Debate on MEAs was left pending because the EU wants to establish clear definitions of related concepts, while other countries, like Australia, propose a case-by-case approach.
The mandate of the Doha ministerial conference calls for exchanging information between the WTO and the MEA secretariats, establishing criteria for granting observer status to other international organisations, and the liberalisation of trade in environmental goods and services.
During nearly two years of talks, the EU promoted the idea of an agreement to grant permanent observer status to the UN Conference on Trade and Development (UNCTAD), and the UN Environment Program.

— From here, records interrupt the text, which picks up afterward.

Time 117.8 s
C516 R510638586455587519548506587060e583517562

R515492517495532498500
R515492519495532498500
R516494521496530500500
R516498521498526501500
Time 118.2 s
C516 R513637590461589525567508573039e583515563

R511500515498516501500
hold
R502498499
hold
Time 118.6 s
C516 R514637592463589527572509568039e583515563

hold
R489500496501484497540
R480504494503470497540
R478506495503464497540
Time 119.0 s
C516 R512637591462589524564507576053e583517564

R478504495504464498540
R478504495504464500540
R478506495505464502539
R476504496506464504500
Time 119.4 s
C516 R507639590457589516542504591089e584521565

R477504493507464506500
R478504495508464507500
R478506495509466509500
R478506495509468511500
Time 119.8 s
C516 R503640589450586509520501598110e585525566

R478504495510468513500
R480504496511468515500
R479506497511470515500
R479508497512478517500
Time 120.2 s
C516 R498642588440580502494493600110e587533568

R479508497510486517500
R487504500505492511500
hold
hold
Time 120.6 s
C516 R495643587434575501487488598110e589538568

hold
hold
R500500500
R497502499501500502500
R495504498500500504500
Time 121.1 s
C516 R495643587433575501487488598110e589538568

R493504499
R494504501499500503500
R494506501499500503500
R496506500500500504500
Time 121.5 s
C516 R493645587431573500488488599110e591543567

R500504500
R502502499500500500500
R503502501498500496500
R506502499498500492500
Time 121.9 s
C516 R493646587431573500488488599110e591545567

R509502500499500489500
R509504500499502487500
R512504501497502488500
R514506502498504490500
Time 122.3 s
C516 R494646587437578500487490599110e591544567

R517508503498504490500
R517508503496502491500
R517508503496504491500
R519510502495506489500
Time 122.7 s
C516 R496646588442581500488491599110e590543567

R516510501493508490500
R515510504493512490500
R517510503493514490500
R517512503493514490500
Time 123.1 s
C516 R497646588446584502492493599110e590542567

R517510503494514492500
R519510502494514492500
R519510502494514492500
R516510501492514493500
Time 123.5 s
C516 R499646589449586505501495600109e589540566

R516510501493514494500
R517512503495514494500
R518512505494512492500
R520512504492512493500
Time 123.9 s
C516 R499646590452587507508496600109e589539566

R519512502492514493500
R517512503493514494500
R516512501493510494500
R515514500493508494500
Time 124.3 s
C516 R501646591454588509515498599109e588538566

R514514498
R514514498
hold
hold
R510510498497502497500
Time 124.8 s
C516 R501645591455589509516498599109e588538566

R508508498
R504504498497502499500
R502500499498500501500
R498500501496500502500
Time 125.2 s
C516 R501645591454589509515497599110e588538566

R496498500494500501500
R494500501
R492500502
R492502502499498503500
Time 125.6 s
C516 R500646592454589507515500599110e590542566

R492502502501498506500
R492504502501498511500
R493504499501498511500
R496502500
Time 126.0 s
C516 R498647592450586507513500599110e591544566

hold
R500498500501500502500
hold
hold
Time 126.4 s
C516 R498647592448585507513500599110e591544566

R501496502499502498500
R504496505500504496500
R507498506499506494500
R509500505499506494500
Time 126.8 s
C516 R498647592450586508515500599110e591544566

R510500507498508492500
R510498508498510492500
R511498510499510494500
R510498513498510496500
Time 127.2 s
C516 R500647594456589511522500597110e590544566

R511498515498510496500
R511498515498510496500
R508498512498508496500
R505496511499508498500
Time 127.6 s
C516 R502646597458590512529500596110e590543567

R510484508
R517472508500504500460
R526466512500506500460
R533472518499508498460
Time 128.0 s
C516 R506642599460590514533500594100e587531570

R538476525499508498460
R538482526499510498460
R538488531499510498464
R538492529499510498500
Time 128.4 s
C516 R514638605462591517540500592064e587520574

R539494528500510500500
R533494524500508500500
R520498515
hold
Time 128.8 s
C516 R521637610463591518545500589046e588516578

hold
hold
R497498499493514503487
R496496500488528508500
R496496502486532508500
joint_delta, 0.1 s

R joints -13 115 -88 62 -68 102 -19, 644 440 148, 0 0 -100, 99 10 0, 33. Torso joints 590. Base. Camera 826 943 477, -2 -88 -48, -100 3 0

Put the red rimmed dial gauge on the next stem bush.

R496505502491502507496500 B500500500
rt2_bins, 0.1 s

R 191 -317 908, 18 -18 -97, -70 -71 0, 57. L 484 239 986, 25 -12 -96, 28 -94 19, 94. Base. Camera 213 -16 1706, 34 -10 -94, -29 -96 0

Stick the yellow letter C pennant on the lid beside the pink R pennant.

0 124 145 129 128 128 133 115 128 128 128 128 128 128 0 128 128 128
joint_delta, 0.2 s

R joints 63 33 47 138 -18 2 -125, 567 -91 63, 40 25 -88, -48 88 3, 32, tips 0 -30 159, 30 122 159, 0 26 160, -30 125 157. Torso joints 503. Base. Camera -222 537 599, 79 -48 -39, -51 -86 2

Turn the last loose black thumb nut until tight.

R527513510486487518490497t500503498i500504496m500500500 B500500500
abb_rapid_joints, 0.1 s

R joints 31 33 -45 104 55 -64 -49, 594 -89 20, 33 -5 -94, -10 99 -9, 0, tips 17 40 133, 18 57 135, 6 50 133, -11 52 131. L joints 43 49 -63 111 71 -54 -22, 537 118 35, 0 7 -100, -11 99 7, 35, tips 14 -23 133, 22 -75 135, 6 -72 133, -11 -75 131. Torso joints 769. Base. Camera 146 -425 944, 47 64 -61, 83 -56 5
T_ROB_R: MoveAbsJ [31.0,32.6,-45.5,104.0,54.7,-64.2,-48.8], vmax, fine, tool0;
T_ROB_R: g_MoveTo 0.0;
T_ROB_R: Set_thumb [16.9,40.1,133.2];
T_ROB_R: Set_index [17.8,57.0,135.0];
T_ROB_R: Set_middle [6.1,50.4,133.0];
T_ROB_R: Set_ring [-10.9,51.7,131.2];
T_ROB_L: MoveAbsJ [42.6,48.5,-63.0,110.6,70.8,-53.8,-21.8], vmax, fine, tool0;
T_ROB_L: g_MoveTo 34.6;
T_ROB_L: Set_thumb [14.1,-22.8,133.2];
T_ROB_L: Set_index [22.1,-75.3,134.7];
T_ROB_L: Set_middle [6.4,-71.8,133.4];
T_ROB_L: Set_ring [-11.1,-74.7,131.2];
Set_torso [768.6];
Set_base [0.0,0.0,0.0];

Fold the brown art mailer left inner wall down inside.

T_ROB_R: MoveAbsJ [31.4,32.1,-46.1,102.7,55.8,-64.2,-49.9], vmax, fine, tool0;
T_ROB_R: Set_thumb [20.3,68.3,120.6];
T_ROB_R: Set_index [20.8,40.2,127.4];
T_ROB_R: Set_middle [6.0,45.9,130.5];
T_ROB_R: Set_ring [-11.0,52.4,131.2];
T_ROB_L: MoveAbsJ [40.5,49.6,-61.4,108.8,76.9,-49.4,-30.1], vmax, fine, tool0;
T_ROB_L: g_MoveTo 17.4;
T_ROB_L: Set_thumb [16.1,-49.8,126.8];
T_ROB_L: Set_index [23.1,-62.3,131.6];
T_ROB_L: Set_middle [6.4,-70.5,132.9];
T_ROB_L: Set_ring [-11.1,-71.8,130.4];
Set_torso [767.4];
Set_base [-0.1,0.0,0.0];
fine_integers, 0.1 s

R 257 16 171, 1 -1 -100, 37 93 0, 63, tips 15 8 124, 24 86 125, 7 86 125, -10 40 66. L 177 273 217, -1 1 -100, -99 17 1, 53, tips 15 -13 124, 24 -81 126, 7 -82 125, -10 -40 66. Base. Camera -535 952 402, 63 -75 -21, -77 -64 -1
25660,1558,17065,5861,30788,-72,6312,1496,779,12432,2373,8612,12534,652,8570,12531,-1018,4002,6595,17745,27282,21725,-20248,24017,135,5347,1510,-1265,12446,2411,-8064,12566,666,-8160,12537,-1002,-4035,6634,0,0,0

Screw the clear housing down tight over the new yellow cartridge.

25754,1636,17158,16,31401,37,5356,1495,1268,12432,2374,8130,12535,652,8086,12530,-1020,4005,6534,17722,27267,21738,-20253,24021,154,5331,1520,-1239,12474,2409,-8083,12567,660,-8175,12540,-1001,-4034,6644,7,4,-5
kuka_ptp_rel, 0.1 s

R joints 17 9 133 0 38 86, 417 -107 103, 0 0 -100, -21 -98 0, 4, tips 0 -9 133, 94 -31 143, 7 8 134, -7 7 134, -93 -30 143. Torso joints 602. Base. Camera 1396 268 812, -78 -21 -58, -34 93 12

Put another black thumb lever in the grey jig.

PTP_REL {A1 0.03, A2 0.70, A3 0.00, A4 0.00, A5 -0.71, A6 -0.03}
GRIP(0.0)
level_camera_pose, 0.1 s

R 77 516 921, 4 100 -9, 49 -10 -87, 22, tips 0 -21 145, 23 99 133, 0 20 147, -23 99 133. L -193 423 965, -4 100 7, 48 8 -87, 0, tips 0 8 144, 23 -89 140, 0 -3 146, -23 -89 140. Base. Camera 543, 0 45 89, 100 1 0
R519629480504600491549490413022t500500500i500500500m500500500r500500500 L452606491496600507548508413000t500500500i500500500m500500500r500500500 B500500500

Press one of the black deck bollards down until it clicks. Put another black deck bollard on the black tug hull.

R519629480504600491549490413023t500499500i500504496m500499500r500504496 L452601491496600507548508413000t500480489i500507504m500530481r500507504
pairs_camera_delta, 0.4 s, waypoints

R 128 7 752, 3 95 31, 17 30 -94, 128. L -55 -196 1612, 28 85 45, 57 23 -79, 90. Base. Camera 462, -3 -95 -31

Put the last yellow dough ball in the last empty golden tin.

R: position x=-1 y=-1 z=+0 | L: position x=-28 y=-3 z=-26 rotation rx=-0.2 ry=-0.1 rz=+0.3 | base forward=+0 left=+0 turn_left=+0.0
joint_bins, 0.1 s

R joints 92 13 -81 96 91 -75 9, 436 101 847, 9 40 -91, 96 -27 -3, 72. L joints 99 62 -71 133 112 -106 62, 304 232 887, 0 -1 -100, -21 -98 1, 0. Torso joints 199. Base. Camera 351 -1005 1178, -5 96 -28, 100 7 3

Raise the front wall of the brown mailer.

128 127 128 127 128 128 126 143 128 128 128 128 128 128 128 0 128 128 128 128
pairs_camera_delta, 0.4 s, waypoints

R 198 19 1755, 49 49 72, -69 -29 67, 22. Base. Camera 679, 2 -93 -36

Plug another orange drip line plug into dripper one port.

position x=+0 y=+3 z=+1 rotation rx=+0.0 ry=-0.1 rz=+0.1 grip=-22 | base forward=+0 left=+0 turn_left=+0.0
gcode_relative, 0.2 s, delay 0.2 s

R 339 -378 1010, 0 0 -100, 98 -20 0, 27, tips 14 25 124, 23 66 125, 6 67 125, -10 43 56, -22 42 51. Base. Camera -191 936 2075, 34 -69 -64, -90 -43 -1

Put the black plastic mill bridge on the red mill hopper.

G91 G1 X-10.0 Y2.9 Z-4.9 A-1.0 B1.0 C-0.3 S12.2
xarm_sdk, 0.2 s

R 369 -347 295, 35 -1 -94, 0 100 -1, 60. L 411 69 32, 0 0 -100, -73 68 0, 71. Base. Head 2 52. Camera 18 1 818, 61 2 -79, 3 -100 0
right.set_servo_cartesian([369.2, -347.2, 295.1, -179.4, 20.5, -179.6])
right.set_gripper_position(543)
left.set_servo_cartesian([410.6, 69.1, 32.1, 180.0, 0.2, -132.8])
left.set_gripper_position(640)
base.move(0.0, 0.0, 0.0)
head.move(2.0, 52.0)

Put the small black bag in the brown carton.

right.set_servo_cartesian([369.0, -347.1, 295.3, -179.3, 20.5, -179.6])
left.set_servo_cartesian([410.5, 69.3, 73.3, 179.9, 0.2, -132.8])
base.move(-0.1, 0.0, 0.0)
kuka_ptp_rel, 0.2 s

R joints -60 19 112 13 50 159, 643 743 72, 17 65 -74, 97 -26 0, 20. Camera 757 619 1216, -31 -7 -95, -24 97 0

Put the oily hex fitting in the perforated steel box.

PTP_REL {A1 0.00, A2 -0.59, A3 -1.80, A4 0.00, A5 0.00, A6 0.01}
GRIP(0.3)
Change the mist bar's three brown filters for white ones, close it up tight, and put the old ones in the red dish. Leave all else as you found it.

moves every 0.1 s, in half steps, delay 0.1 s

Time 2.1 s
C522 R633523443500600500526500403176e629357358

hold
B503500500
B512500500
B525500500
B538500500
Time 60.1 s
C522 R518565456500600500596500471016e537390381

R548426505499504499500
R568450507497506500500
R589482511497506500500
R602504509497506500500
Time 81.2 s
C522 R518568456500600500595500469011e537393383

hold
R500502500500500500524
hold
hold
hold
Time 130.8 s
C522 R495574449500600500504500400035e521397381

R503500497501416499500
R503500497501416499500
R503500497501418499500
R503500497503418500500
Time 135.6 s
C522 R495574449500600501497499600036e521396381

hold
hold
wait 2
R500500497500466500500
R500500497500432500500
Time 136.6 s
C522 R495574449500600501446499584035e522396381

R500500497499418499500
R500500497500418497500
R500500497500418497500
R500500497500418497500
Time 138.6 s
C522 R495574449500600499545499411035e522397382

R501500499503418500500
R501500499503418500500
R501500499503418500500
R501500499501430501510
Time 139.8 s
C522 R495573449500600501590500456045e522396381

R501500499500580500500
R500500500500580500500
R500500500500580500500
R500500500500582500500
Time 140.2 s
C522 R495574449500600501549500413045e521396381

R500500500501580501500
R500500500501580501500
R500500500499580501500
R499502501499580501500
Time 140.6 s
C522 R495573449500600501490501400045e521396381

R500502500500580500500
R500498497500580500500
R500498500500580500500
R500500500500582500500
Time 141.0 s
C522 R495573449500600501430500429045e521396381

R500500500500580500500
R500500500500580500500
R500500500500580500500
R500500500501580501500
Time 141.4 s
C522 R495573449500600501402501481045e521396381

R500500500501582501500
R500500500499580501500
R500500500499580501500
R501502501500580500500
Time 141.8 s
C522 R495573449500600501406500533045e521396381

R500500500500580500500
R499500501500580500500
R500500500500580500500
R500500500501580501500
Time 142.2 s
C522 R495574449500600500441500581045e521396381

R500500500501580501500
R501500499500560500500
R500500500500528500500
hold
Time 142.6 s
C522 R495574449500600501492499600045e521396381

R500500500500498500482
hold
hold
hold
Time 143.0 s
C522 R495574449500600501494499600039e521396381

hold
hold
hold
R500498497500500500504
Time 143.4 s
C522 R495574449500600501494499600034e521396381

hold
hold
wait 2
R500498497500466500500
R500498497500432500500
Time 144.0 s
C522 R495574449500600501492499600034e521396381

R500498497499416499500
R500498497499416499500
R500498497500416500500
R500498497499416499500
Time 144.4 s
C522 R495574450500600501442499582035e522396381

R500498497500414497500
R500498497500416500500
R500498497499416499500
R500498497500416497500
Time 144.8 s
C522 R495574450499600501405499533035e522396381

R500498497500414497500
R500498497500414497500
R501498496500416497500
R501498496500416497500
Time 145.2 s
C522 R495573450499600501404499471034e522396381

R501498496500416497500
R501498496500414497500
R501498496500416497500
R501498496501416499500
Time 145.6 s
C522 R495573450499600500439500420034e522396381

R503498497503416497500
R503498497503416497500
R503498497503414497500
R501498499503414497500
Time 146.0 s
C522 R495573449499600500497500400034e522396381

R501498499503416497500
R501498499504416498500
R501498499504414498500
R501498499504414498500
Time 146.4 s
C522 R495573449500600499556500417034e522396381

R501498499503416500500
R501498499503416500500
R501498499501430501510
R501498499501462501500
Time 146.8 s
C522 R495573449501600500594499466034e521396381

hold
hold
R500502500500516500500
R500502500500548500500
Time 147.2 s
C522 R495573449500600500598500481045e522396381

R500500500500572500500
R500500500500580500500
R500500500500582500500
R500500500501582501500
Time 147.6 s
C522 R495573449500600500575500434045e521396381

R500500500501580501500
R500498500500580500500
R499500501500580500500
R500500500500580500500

But the initiative ran into opposition, particularly from the developing countries.
The same fate met a watered-down version that was limited to inviting the secretariats to take part in the special sessions of the Trade and Environment Committee, in operation since the WTO entered into force in January 1995.
Some countries, notably China, Egypt, Indonesia, Malaysia and the Philippines, said these invitations could be interpreted as permanent, and therefore much like “observer” status.
The multilateral organisations try to avoid defining the nature of “observer” because it could create conflicts in other forums.
Uruguayan diplomat Carlos Pérez del Castillo, chairman of the WTO General Council and director of the talks leading up to the Cancun meet, told Tierramérica that the Europeans aim to include the term “observer”, because it implies permanent status.
As it stands, international governmental organisations can attend the committee’s session only if they receive “special” invitations.
Pérez del Castillo surmised that the European proposal could be resolved in Cancun “if some term can be found” that does not institutionalise the concept of observers.
Peter Carl, the European Commission’s director-general for trade, is confident that an agreement can be reached to continue inviting UNCTAD and UNEP to the Trade and Environment Committee’s special sessions.
“I cannot imagine that the ministers could possibly disagree” on this matter, said Carl.
The committee failed to make progress on any of the rest of the issues in the Doha mandate.
Negotiations on liberalising trade in environmental goods – such as air filters and catalytic converters – were shifted to the WTO group on market access for non-agricultural products, taking up the matter of industrial tariffs.
As for environmental services – for example, waste management consulting – it was agreed that the debate will continue in the next special sessions of the council on trade in services.
The exchange of information between the WTO and the secretariats of the environmental treaties has not been mentioned by the member states, as they consider that this occurs in practice. But no one wants to institutionalise the process.
(*Gustavo Capdevila is an IPS correspondent. Originally published Sep. 6 by Latin American newspapers that are part of the Tierramérica network. Tierramérica is a specialised news service produced by IPS with the backing of the United Nations Development Programme and the United Nations Environment Programme.)